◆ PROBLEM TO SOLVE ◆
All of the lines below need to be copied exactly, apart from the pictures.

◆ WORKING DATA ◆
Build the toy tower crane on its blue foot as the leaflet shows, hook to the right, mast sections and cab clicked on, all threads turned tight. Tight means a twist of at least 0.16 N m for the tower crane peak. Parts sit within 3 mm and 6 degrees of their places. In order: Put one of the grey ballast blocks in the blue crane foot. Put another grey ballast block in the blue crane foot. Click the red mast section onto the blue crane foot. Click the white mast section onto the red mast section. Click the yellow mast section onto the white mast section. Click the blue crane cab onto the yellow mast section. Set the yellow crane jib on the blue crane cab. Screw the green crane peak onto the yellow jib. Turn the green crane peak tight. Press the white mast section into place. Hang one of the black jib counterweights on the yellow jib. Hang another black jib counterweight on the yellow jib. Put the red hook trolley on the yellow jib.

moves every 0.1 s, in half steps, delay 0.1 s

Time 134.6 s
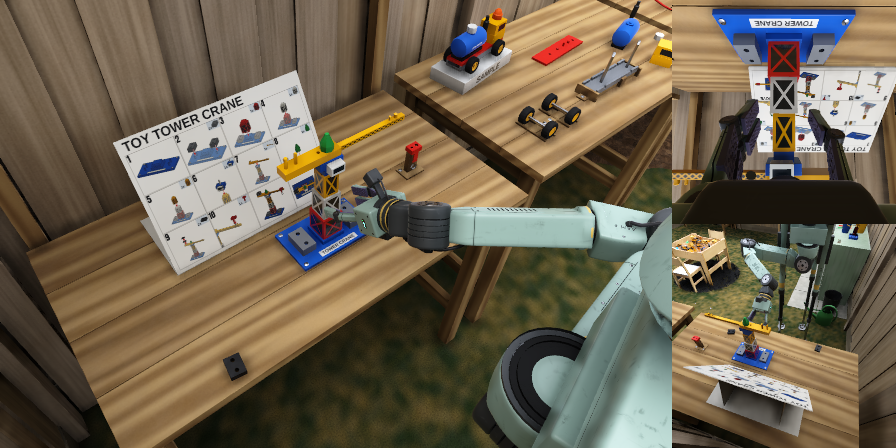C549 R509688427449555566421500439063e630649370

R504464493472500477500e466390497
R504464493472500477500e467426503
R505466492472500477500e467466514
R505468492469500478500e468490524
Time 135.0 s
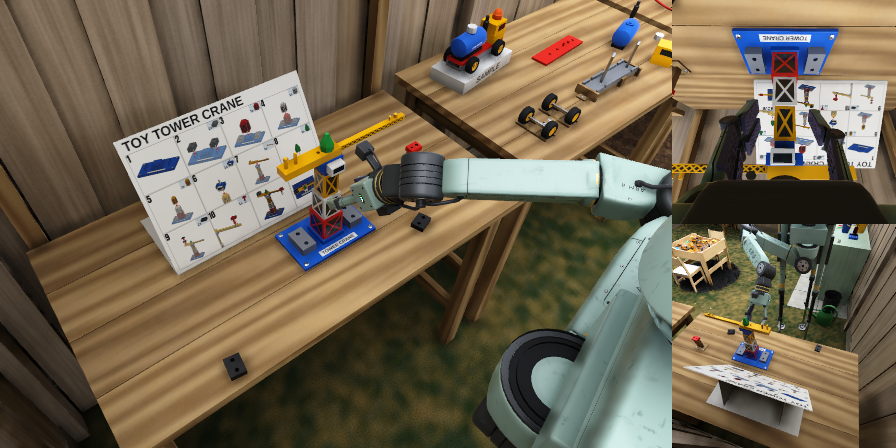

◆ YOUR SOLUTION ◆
Build the toy tower crane on its blue foot as the leaflet shows, hook to the right, mast sections and cab clicked on, all threads turned tight. Tight means a twist of at least 0.16 N m for the tower crane peak. Parts sit within 3 mm and 6 degrees of their places. In order: Put one of the grey ballast blocks in the blue crane foot. Put another grey ballast block in the blue crane foot. Click the red mast section onto the blue crane foot. Click the white mast section onto the red mast section. Click the yellow mast section onto the white mast section. Click the blue crane cab onto the yellow mast section. Set the yellow crane jib on the blue crane cab. Screw the green crane peak onto the yellow jib. Turn the green crane peak tight. Press the white mast section into place. Hang one of the black jib counterweights on the yellow jib. Hang another black jib counterweight on the yellow jib. Put the red hook trolley on the yellow jib.

moves every 0.1 s, in half steps, delay 0.1 s

Time 134.6 s
C549 R509688427449555566421500439063e630649370

R504464493472500477500e466390497
R504464493472500477500e467426503
R505466492472500477500e467466514
R505468492469500478500e468490524
Time 135.0 s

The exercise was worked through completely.